I have been prepared for frequent and extended blackouts for a couple of years now, and this DOE report confirms that we made wise decisions with the investments in our redundant systems.
X. Why should you care?
First, there is nothing more frightening than imagining how our civilized society devolves into chaos and disorder during a prolonged electricity outage. I don’t know how long an outage might last before things get out of control, but I imagine it won't be too many days. I hope we never experience anything close to that, but I am prepared for frequent and shorter outages. If you have the means, I strongly suggest making similar investments as I have, as it is worth the peace of mind, especially after reading this article, the DOE’s report, and/or Meredith Anguin’s book.

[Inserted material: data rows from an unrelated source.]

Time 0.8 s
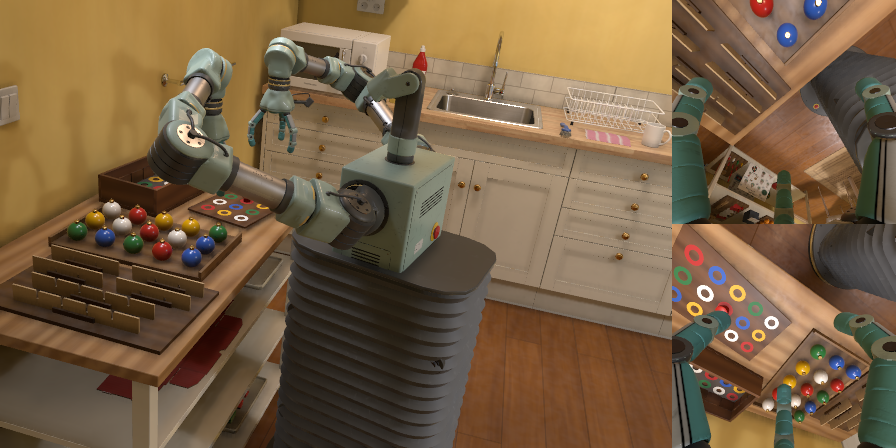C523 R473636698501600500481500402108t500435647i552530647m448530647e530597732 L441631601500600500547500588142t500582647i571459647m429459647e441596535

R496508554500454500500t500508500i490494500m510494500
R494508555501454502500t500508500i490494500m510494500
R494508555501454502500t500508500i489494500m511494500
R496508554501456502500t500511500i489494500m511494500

Second, now that this issue is being recognized as an urgent and dire situation, significant investments will be made to avoid and prevent these potential negative outcomes, and that means there is money to be made. This is why number nine has been part of the investment themes to which I subscribe:
Overweight cash and short-term U.S. T-bills for optionality, given expected INCREASING volatility related to the remaining list below.
Bullish gold and gold miner equities
Bullish Bitcoin
Bullish oil and oil-related equities
Bullish natural gas and related equities
Bullish uranium and related equities
Bullish industrial-associated commodities and equities
Bullish agricultural-associated commodities and equities
Bullish industrial and primarily electrical infrastructure equities
Bearish long-dated U.S. and other Western sovereign bonds
NOTE: Real estate is also a real, tangible, hard asset that I believe in and invest in. I think land and productive real estate directly related to any of the themes above are wise investments.
Please note that this is not investment advice or a recommendation to buy or sell securities or investment products. Everything written and said is for informational purposes only, and you should do your own research and due diligence. It is recommended that you consult with an investment advisor before making any investments or changes to your investments based on the information provided by The X Project.